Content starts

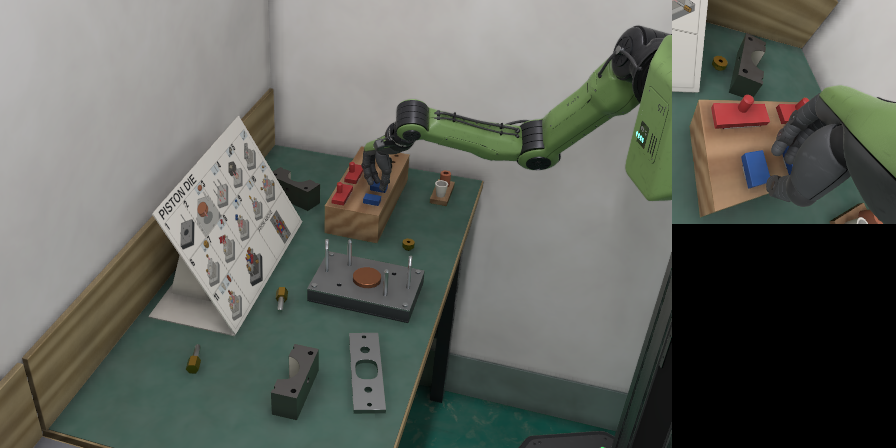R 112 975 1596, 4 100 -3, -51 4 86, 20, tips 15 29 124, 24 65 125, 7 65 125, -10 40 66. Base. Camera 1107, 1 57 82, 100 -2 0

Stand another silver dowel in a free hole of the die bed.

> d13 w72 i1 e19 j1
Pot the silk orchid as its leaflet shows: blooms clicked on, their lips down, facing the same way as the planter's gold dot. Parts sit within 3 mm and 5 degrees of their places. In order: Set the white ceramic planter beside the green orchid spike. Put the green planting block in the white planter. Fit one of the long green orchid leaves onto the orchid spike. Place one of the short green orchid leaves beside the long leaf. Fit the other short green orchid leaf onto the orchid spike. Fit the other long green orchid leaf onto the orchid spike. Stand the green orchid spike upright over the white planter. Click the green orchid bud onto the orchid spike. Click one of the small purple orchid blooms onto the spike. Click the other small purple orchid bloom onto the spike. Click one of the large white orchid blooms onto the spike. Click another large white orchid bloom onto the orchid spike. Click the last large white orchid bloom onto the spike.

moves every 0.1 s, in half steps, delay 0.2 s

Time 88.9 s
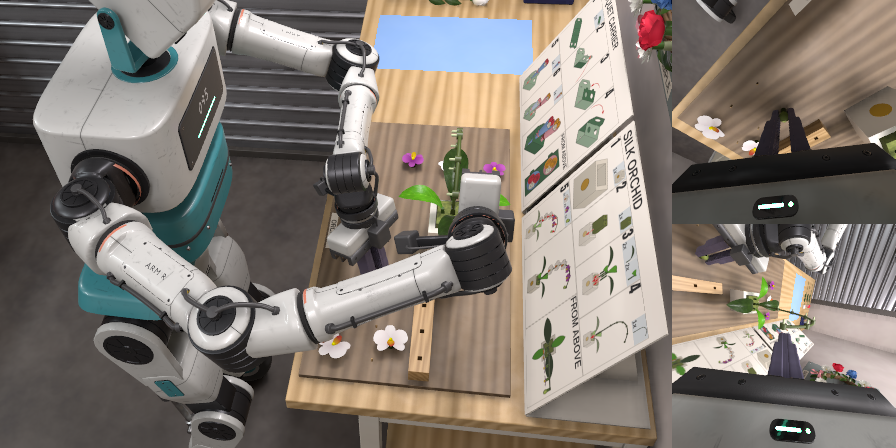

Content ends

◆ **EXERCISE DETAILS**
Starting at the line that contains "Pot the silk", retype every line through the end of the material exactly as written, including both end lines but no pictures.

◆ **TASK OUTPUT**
Pot the silk orchid as its leaflet shows: blooms clicked on, their lips down, facing the same way as the planter's gold dot. Parts sit within 3 mm and 5 degrees of their places. In order: Set the white ceramic planter beside the green orchid spike. Put the green planting block in the white planter. Fit one of the long green orchid leaves onto the orchid spike. Place one of the short green orchid leaves beside the long leaf. Fit the other short green orchid leaf onto the orchid spike. Fit the other long green orchid leaf onto the orchid spike. Stand the green orchid spike upright over the white planter. Click the green orchid bud onto the orchid spike. Click one of the small purple orchid blooms onto the spike. Click the other small purple orchid bloom onto the spike. Click one of the large white orchid blooms onto the spike. Click another large white orchid bloom onto the orchid spike. Click the last large white orchid bloom onto the spike.

moves every 0.1 s, in half steps, delay 0.2 s

Time 88.9 s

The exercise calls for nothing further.